Devrait-on prévoir des camps de survie en cas de panne de réseau ou de signal ?

La cyberdépendance évoquée avec la dopamine au début de cet article est bien inscrite au Manuel diagnostique et statistique des troubles mentaux (DMS5), mais fait encore l’objet de débat. De nombreux sites dits sociaux sont conçus effectivement de manière à développer des habitudes tenaces. Le principe d’une récompense aléatoire (recevoir un « j’aime » dans Facebook ou une nouvelle vie dans Candy Crush,) est calqué sur les jeux de hasard et favorise la dépendance. Ils nous procurent l’illusion d’être constamment en contact avec notre famille, nos amis et tout ce qui nous intéresse. Je me demande même si l’école pourra rester un lieu de socialisation dans la réalité « tout court ».

Pour l’instant, à défaut d’être branchées directement dans notre cerveau, les connaissances dans « le nuage » sont déjà accessibles par nos sens. Le simple fait d’être exposé au contenu de l’infonuagique ne suffit pas pour pouvoir mémoriser, encore moins apprendre. Si l’école et les enseignants n’ont plus le monopole de cette connaissance, les apprenants ont toujours des situations d’apprentissage sous forme de quêtes et de problèmes à résoudre, afin de devenir des citoyens et des travailleurs adaptés aux défis de demain.

 

Une de mes préoccupations est de s’assurer de développer chez l’apprenant la capacité de distinguer entre corrélation et causalité dans l’examen des données. À titre anecdotique, voici un exemple tiré du site américain Tylervigen, qui laisse imaginer les dérives possibles vers la superstition. On y observe une corrélation entre la consommation de margarine et le taux de divorce dans l’état américain du Maine, ce qui est une coïncidence amusante et non pas une relation.

Bien qu’une forte corrélation soit observée entre la consommation de margarine et le taux de divorce dans l’état américain du Maine, on ne peut prétendre à un lien de causalité, comme le graphique semble l’indiquer. Traduit en français à partir de Tyler Vigen (CC BY 4.0).
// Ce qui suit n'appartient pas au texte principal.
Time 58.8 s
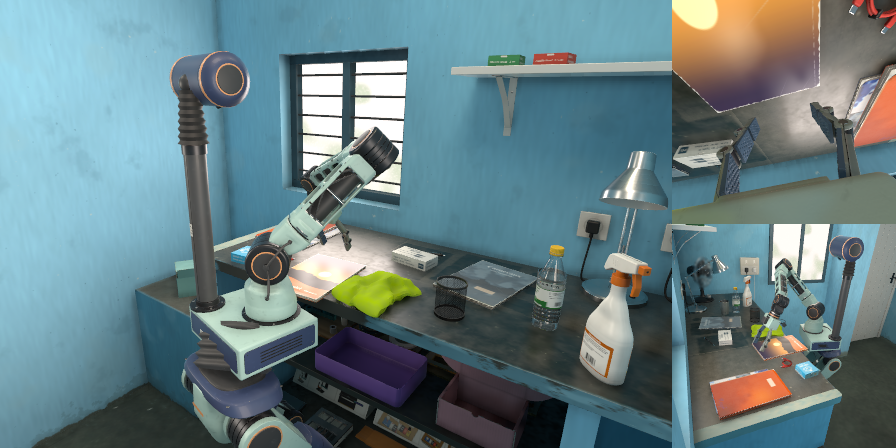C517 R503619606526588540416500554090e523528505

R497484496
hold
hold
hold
Les renseignements fournis par les organisations et les services publics côtoient l’information commerciale. Cela est particulièrement frappant dans le domaine de la santé. Les suggestions personnalisées reçues sur la base de notre historique de navigation sont-elles fiables, comment juger ? L’école devrait-t-elle se tourner plutôt vers des sources spécialisées avec abonnement payant ?

Je m’inquiète enfin de la protection de la vie privée. Le suivi des traces d’utilisation est pratiquement généralisé. Tous ces renseignements personnels peuvent-ils être colligés sans restriction et liés à un individu ? Des lois locales ne suffisent pas, car les fournisseurs peuvent très bien fonctionner depuis un pays étranger, se soustrayant ainsi à la juridiction. Faudra-t-il inventer des identités factices pour protéger les jeunes ?

En attendant les réponses à toutes ces questions, bon nombre d’innovations technologiques en classe continuent d’être utilisées dans un contexte traditionnel de maître-élève. Comme si nous ne nous étions pas donné l’occasion de mettre en place l’organisation nécessaire pour vraiment nous immerger, expérimenter et apprendre nous-mêmes comment les intégrer, comment remodeler nos schèmes d’enseignement.